Can somebody help me understand and solve this implicit differentiation problem? Find y^1 by implicit differentiation: (x^2)y=2x+siny
how far do you get?
and is that really a y^1?
find y' i think is what it means
oh no, its derivative, i just wasn't sure how to type it out
its a single quote :)
haha thanks
most of the time, implicits confusion is a result of not having a suitable understanding of a derivative to begin with. no offense
try this; what is the derivative of x^3 ?
yea, i admit i have problems with this, lol. i think, 3x^2?
close, but i never stated the derivative "with respect to x" so you instinctively threw out the derived bit
it is 3x^2 x'
try this one, derivative of: 2y^2
i'll try saying 4y?
youve got the thought down, but you keep throwing away your derived bit. it is: 4y y'
oh shoot. yea, i guess i forget that part. how do u get y', again?
the confusion lies in this: \[\frac{d}{dx}(x^3)=\frac{dx}{dx}\ 3x^2\] but since we derive with respect to "x"; and dx/dx = 1. you are used to discarding it without a thought
\[\frac{d}{dx}(2y^2)=\frac{dy}{dx}\ 4y\] the derived bit here doesnt go away since you have no idea what its value is
wow, u understand my train of thought better than i understand myself, lol
:) as long as you can retrain yourself to do derivatives correctly, implicits pose no problem
thats true. the thing that sucks about calculus is that it keeps building up on ur previous knowledge :(
\[x^2y=2x+sin(y)\] \[\frac{d}{dx}[x^2y=2x+sin(y)]\] \[\frac{d}{dx}[x^2y]=\frac{d}{dx}[2x]+\frac{d}{dx}[sin(y)]\] \[\frac{d}{dx}[x^2y]=\frac{dx}{dx}2+\frac{dy}{dx}cos(y)\] \[\frac{d}{dx}[x^2y]=2+\frac{dy}{dx}cos(y)\] the only trick now is how to apply a product rule, but you already know the product rule right?

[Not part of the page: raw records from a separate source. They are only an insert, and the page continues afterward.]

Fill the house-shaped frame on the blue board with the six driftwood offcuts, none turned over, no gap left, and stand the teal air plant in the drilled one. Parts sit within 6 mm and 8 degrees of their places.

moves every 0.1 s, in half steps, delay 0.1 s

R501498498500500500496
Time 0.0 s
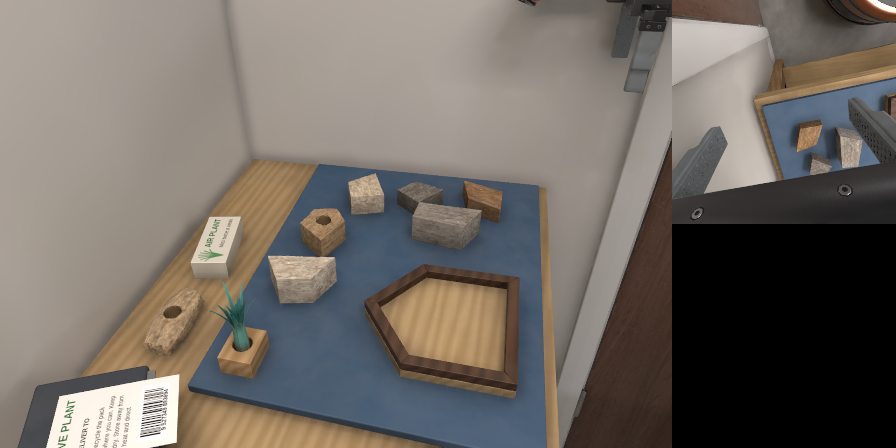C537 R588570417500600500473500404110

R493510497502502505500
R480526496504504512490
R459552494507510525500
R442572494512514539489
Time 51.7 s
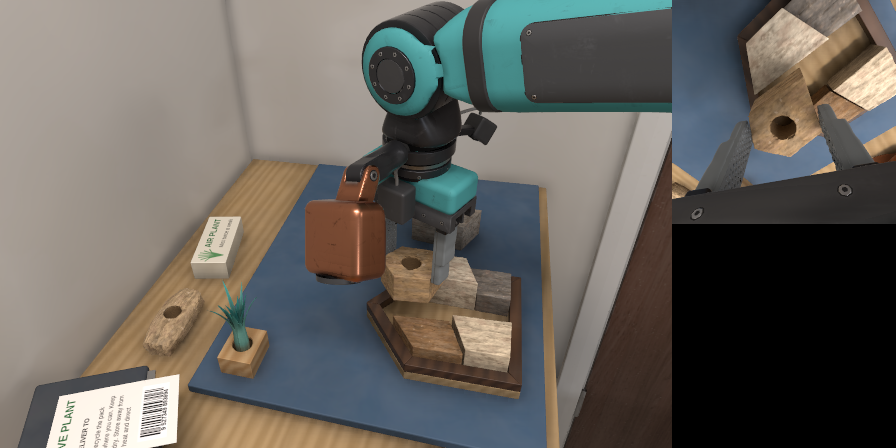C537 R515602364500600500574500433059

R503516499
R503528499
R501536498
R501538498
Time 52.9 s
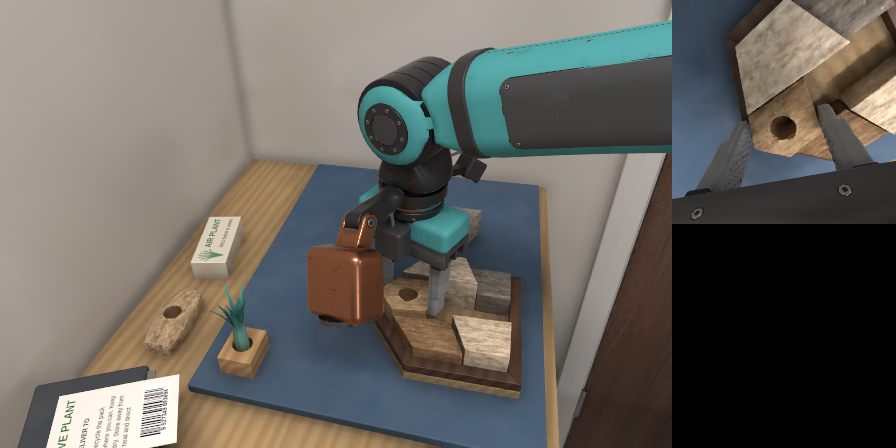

[fg]'=f'g+fg' right? what happens when we change the letters? [xy]'=x'y+xy'
nothing changes
\[\frac{d}{dx}[x^2y]=2+\frac{dy}{dx}cos(y)\] \[\frac{d}{dx}[x^2]y+x^2\frac{d}{dx}[y]=2+\frac{dy}{dx}cos(y)\] \[\frac{dx}{dx}2xy+x^2\frac{dy}{dx}1=2+\frac{dy}{dx}cos(y)\] \[2xy+x^2\frac{dy}{dx}=2+\frac{dy}{dx}cos(y)\] do you follow that?

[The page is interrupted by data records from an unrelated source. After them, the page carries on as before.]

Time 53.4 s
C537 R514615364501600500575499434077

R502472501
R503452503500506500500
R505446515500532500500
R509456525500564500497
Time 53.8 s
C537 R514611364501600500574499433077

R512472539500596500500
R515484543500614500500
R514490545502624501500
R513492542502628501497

the rest is just algebra to get to the dy/dx
oh so, would y'=(2-2xy)/x^2-cosy?
i believe so
yay! would u mind helping through an even more complex but simlar problem?
i got the time
thanks. here it is: find y" by implicit differentiation: x^4y^4=3
whoops, i meant to put x^4 + y^4 = 3
\[[x^4+y^4=3]'\] \[[x^4]'+[y^4]'=[3]'\] what would we do from here?

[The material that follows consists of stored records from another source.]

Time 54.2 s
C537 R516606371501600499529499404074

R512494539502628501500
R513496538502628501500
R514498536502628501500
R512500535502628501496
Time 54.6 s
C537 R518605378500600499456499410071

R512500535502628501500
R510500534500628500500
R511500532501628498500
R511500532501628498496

uh, taking derivative of each: 4x^3(x') + 4y^3(y')=1? I have a feeling its wrong...
its mostly right :) [3]'=0 since its just a constant
now solve it so y' is to one side
okay: y'=4x^3(x')/4y^3?
watch the algebra, simple mistakes will cost you on a test. and lets go ahead and consider x' to be 1, i just like to keep it there as a reminder of what happens while deriving. y' = -4x^3/4y^3 = -x^3/y^3
oh i see
now if your goal is to have the 2nd derivative; then this is just a product rule
or a quotient rule; your pick :)
\[y'=-\frac{x^3}{y^3}\]or\[y'=-\left(\frac{x}{y}\right)^3\]or\[y'=-x^3y^{-3}\] we have a few options to choose from and which ever one is easiest for you is the best
lets go with the first one :)
very well :) \[[y'=-\frac{x^3}{y^3}]'\] \[[y']'=-[\frac{x^3}{y^3}]'\] \[y''=-\frac{y^3[x^3]'-[y^3]'x^3}{y^{3^2}}\] \[y''=-\frac{y^3[x^3]'-[y^3]'x^3}{y^6}\] how would we complete this?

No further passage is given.